Wenn aber der mit Schwefelchlorür vulcanisirte Kautschuk sehr wenig Chlor enthält, so kann man nach dem vorstehend beschriebenen Verfahren kein sicheres Resultat erhalten, weil man dabei nur einen Theil von dem Chlor sammelt. Ich mußte daher eine Methode ermitteln, wodurch man das Chlor und den Schwefel in den beiden Zuständen, worin sie im Kautschuk vorkommen können (als natürliches Chlornatrium und schwefelsaures Kali, als eingeführtes Chlor mit Schwefel), mit aller Sicherheit zu ermitteln und selbst quantitativ zu bestimmen im Stande ist. Dazu verfährt man auf folgende Weise:

Von zwei gleichen Quantitäten Kautschuk wird die eine zerstört, entweder durch (ganz reinen) Kali- oder Natronsalpeter, oder durch ein Gemenge von einem dieser Salze mit (reinem) kohlensaurem Kali; in dem Product bestimmt man dann nach den gewöhnlichen Verfahrungsarten das Verhältniß von Chlor und Schwefel, welche sowohl von dem im Kautschuk ursprünglich enthaltenen Chlornatrium und schwefelsauren Kali, als von dem ihm einverleibten Schwefelchlorür herrühren.
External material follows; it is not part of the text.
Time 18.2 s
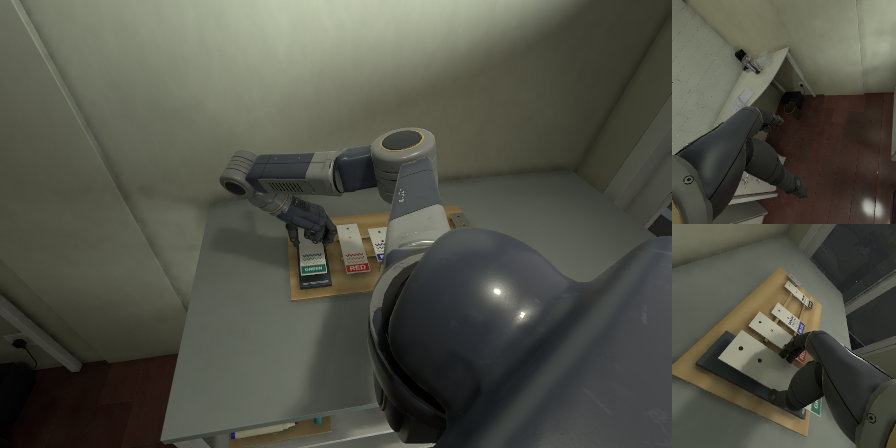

Die andere Portion Kautschuk wird mit den gewöhnlichen Vorsichtsmaßregeln eingeäschert; die Asche liefert bloß das Chlor und den Schwefel von den im Kautschuk enthaltenen Salzen. Die Differenz zwischen den gefundenen Quantitäten ergibt die Menge des Schwefelchlorürs.

Bei einem Kautschuk, welchem nichts anderes zugesetzt wurde als Schwefelchlorür, läßt das Resultat der zuerst beschriebenen Probe nichts zu wünschen übrig: es wird aber jetzt dem Kautschuk zur Darstellung verschiedener Artikel eine Menge von Substanzen einverleibt, worunter einige im Stande sind bei der vorgenommenen Destillation desselben Chlor und Schwefel zurückzuhalten, daher von diesen ein beträchtlicher Theil nicht übergehen kann.

Die Hauptsubstanzen, welche man dem Kautschuk beimengt, sind Kreide, Bleiweiß und Ocker. Wenn ihm bloß Kreide beigemengt wurde, so findet man in der Asche Chlorcalcium und vielleicht schwefelsauren Kalk; enthielt das Gemenge Bleiweiß, so findet man in der Asche Chlorblei und Schwefelblei oder schwefelsaures Bleioxyd. Im Falle wo Ocker zugesetzt wurde, kann man in der Asche auch Eisenchlorür und vielleicht schwefelsaures Eisen finden. Wenn dem Kautschuk, was sehr häufig geschieht, |319| diese verschiedenen Körper sämmtlich beigemengt wurden, so findet man in der Asche die erwähnten verschiedenen Verbindungen von Chlor und von Schwefel. (Comptes rendus, August 1859, Nr. 6.)